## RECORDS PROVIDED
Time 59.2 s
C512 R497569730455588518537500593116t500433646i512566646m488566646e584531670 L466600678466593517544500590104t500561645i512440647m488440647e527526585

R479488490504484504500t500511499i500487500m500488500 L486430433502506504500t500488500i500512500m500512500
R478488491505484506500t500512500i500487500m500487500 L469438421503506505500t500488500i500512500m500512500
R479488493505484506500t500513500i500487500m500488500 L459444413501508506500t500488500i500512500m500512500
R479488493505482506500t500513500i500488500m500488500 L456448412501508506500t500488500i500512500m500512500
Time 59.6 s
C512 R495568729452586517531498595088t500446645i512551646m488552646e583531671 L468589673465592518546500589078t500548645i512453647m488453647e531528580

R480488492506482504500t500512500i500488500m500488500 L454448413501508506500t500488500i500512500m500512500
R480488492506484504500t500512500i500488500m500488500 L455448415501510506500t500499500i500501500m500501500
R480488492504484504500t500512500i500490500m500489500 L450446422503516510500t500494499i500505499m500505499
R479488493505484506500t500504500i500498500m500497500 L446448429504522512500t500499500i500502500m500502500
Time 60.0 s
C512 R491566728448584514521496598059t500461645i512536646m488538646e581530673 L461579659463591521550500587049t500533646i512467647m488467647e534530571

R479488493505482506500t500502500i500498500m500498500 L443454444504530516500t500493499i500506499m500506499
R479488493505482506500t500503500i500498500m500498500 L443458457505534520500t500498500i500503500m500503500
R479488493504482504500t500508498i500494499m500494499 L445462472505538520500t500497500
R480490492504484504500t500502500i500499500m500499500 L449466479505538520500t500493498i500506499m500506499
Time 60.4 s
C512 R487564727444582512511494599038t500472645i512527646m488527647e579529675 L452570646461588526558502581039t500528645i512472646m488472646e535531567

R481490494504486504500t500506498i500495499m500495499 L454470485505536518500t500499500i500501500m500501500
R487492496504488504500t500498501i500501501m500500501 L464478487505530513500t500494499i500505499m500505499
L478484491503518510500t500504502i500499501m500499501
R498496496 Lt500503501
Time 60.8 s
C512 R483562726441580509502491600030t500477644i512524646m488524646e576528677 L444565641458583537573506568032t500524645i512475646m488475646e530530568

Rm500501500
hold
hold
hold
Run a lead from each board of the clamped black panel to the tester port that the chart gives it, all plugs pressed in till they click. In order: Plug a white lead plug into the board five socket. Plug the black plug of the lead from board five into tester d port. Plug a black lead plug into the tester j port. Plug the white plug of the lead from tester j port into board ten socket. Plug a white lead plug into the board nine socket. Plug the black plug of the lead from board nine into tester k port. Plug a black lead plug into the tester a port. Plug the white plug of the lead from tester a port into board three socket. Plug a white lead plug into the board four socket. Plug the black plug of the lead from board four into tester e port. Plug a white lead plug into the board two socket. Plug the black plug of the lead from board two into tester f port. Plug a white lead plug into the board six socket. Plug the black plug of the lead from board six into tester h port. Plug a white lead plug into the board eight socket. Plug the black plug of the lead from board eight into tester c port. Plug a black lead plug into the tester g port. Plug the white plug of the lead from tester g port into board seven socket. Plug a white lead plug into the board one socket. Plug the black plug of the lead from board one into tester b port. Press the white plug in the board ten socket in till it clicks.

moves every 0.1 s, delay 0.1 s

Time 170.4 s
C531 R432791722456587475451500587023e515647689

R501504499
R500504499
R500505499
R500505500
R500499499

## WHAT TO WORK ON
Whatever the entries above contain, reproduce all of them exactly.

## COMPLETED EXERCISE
Time 59.2 s
C512 R497569730455588518537500593116t500433646i512566646m488566646e584531670 L466600678466593517544500590104t500561645i512440647m488440647e527526585

R479488490504484504500t500511499i500487500m500488500 L486430433502506504500t500488500i500512500m500512500
R478488491505484506500t500512500i500487500m500487500 L469438421503506505500t500488500i500512500m500512500
R479488493505484506500t500513500i500487500m500488500 L459444413501508506500t500488500i500512500m500512500
R479488493505482506500t500513500i500488500m500488500 L456448412501508506500t500488500i500512500m500512500
Time 59.6 s
C512 R495568729452586517531498595088t500446645i512551646m488552646e583531671 L468589673465592518546500589078t500548645i512453647m488453647e531528580

R480488492506482504500t500512500i500488500m500488500 L454448413501508506500t500488500i500512500m500512500
R480488492506484504500t500512500i500488500m500488500 L455448415501510506500t500499500i500501500m500501500
R480488492504484504500t500512500i500490500m500489500 L450446422503516510500t500494499i500505499m500505499
R479488493505484506500t500504500i500498500m500497500 L446448429504522512500t500499500i500502500m500502500
Time 60.0 s
C512 R491566728448584514521496598059t500461645i512536646m488538646e581530673 L461579659463591521550500587049t500533646i512467647m488467647e534530571

R479488493505482506500t500502500i500498500m500498500 L443454444504530516500t500493499i500506499m500506499
R479488493505482506500t500503500i500498500m500498500 L443458457505534520500t500498500i500503500m500503500
R479488493504482504500t500508498i500494499m500494499 L445462472505538520500t500497500
R480490492504484504500t500502500i500499500m500499500 L449466479505538520500t500493498i500506499m500506499
Time 60.4 s
C512 R487564727444582512511494599038t500472645i512527646m488527647e579529675 L452570646461588526558502581039t500528645i512472646m488472646e535531567

R481490494504486504500t500506498i500495499m500495499 L454470485505536518500t500499500i500501500m500501500
R487492496504488504500t500498501i500501501m500500501 L464478487505530513500t500494499i500505499m500505499
L478484491503518510500t500504502i500499501m500499501
R498496496 Lt500503501
Time 60.8 s
C512 R483562726441580509502491600030t500477644i512524646m488524646e576528677 L444565641458583537573506568032t500524645i512475646m488475646e530530568

Rm500501500
hold
hold
hold
Run a lead from each board of the clamped black panel to the tester port that the chart gives it, all plugs pressed in till they click. In order: Plug a white lead plug into the board five socket. Plug the black plug of the lead from board five into tester d port. Plug a black lead plug into the tester j port. Plug the white plug of the lead from tester j port into board ten socket. Plug a white lead plug into the board nine socket. Plug the black plug of the lead from board nine into tester k port. Plug a black lead plug into the tester a port. Plug the white plug of the lead from tester a port into board three socket. Plug a white lead plug into the board four socket. Plug the black plug of the lead from board four into tester e port. Plug a white lead plug into the board two socket. Plug the black plug of the lead from board two into tester f port. Plug a white lead plug into the board six socket. Plug the black plug of the lead from board six into tester h port. Plug a white lead plug into the board eight socket. Plug the black plug of the lead from board eight into tester c port. Plug a black lead plug into the tester g port. Plug the white plug of the lead from tester g port into board seven socket. Plug a white lead plug into the board one socket. Plug the black plug of the lead from board one into tester b port. Press the white plug in the board ten socket in till it clicks.

moves every 0.1 s, delay 0.1 s

Time 170.4 s
C531 R432791722456587475451500587023e515647689

R501504499
R500504499
R500505499
R500505500
R500499499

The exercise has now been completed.